As a casting director, do you see less female roles, especially leads, and how does that differ between TV and film?

I only work in film but I do watch television, and I think that television has many more opportunities for women. Unfortunately in film I would say it is still men who are predominantly making movies, and men who are telling the stories, and men who are the dominant characters in most movies. It's kind of a boys club. I think that will only change when there are more women filmmakers; there aren't nearly enough. The woman who made "The Hunger Games" films was my old boss, Nina Jacobson. She is a real trailblazer and an extraordinary woman in this industry. But unfortunately there aren't enough women like her in positions of power. That's sort of a sad fact, and I do think Hollywood is very much in a transitional period right now.

The 2012 documentary Casting By told the story of how Marion Dougherty empowered other women to get into the casting side. Have you seen more women since you've been involved in casting?

I think the reason there are so many women in casting is because casting really requires  you to be very empathetic, be a really good listener, and be able to understand and feel what the director is envisioning. You have to be a great interpreter, and I think women have traditionally been good at that. It's also not a field that’s very respected. There's never been an Academy Award for casting, while there are for production design, editing, and cinematography. Casting is a craft and an art form at its best. But it hasn't been respected, and I’m afraid it has to do with the fact that it's predominantly women who do it.

Casting By is really interesting because Marion unfortunately passed away, and the kind of casting she did no longer really exists. It was at a time where she was able to exercise her influence and her taste and bring wonderful actors to Hollywood. There are still casting directors like that, but so much of Hollywood is a real grind. I do know casting directors that worked the way that Marion did, and I try to myself. But I think in the mainstream that's really hard, and honestly, I think the way that business was being conducted kind of crushed her spirit in the end.

Are you often the only woman in meetings? Are there advantages or disadvantages to this?

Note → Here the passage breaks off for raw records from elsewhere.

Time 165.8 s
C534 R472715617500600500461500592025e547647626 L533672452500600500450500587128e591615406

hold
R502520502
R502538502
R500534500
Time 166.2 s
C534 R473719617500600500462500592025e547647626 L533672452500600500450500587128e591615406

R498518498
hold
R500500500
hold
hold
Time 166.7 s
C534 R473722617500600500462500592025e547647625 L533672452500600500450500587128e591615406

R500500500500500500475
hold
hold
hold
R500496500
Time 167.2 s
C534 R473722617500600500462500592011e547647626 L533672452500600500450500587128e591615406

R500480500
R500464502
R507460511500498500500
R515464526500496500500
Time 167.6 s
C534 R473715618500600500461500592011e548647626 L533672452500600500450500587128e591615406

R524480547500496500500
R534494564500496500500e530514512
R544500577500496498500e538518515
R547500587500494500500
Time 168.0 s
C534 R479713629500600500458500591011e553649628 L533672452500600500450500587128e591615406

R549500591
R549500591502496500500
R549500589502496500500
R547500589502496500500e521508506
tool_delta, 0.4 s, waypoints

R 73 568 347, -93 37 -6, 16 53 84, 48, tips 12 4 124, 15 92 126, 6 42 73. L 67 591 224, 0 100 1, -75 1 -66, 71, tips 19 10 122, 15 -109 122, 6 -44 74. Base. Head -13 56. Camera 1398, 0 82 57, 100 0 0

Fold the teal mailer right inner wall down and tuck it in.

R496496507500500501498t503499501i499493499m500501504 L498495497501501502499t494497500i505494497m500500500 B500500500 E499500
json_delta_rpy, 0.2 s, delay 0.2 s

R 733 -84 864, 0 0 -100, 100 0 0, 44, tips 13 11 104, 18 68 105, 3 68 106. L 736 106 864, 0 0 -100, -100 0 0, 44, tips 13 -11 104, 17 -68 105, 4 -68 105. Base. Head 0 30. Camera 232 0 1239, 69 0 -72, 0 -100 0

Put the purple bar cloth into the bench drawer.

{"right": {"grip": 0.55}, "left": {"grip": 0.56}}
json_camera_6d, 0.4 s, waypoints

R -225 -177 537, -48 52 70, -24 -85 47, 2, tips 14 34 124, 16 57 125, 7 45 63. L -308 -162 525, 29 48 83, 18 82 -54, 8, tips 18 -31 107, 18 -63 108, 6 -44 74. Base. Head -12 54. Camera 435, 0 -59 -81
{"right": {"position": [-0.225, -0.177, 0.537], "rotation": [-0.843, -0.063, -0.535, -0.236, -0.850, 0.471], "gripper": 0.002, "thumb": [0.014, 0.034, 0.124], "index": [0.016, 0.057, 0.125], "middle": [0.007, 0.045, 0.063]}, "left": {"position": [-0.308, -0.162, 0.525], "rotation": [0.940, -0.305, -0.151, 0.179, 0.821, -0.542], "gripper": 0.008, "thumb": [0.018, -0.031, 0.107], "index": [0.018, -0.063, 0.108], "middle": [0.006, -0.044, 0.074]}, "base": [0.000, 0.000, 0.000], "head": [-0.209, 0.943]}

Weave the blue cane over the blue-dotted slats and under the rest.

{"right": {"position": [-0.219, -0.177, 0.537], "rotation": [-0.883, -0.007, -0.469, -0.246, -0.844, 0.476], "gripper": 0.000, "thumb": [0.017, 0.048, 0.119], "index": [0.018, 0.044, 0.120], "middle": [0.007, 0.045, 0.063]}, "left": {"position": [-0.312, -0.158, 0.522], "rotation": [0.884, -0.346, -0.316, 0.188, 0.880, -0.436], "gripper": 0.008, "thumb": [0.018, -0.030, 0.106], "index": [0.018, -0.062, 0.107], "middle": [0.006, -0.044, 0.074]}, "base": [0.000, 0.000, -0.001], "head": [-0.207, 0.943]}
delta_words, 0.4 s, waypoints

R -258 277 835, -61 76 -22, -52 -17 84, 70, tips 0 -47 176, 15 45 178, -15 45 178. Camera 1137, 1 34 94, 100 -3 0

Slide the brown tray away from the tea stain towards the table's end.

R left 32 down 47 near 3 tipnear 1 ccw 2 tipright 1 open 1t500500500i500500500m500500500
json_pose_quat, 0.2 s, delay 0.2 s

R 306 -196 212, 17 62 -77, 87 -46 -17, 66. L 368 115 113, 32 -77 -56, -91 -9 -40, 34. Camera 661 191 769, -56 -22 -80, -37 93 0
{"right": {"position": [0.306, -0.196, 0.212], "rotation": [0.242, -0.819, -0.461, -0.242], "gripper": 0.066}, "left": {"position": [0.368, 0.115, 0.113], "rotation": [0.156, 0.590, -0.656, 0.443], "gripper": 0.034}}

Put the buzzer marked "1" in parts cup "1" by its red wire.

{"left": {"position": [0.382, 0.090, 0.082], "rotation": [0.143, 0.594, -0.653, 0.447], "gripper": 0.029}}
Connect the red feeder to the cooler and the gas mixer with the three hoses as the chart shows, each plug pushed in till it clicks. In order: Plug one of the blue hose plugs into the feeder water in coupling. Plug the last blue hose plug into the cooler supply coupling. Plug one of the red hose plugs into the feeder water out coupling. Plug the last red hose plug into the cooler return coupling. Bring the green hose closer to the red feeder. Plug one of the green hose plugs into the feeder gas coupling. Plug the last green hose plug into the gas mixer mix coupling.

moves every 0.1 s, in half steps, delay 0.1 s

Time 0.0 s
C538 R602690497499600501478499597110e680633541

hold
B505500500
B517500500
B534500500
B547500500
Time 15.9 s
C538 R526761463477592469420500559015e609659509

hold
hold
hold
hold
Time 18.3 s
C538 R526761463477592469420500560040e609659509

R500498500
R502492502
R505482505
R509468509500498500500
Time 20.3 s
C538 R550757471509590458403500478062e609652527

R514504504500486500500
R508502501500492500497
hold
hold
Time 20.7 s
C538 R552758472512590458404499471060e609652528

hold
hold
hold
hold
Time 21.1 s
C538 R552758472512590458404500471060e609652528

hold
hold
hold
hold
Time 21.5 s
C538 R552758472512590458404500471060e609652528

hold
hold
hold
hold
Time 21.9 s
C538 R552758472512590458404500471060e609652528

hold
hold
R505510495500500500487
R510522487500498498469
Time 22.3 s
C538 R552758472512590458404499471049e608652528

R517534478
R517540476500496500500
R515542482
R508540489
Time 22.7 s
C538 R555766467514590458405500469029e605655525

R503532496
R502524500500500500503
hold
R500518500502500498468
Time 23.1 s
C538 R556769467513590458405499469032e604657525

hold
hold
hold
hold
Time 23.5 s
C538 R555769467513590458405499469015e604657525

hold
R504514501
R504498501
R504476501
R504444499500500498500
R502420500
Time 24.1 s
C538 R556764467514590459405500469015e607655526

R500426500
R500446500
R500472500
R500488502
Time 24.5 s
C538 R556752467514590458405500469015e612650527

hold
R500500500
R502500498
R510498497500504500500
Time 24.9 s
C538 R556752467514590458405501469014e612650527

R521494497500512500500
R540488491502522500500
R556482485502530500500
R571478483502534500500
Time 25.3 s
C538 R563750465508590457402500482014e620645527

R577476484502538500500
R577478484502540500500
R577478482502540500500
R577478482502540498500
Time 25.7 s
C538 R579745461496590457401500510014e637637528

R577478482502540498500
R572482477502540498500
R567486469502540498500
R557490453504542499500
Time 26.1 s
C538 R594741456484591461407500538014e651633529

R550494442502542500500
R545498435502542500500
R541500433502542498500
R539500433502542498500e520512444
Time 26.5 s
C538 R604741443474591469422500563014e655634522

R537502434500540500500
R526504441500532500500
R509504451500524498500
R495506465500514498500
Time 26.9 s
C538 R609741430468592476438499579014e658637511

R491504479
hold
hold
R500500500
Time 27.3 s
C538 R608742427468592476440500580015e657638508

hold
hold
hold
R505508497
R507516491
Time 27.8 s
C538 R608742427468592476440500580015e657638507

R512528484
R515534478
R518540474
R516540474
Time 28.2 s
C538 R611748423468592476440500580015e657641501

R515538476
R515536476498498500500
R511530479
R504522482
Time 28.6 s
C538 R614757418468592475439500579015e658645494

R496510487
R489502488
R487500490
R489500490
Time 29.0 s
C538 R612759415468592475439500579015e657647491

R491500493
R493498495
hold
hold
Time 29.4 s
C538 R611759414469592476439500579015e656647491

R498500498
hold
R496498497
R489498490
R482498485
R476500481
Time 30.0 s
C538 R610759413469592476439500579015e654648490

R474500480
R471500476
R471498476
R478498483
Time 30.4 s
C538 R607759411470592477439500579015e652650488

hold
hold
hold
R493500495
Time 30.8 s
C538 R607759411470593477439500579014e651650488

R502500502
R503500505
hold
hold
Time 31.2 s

Yes, I find that very often I am the sole female voice in meetings. It doesn’t bother me. I certainly like working with women. I like working with women directors, and I wish there were more. I wish there were more roles for women too; that's what bothers me.

Another thing in the film industry that bothers me is ageism. There’s a huge amount of ageism, especially for women. Some of the standards that women have to live up to are very different than the standards that men have to live up to. I feel like women in Hollywood have to get plastic surgery and they’re not allowed to age the way men do, which is very upsetting to me. Women disappear after age 50; it’s like they drop off the face of the earth. It’s as if a woman’s appearance and her sexuality is what's being portrayed on screen, not her intelligence, her intuition, and all of her other qualities like her kindness, her power. All of those things are less important.

What do you think it would take to have more balance in gender and equality in Hollywood?

There have to be more opportunities for women directors and producers, especially at the highest level—the studio levels. There certainly are some wonderful women, but the culture is still predominantly white men. There has to be more diversity—diversity of color, diversity of opinion, and diversity of taste. How will that occur? I’m not sure what it would take to make that happen. Time, certainly, because the world is changing.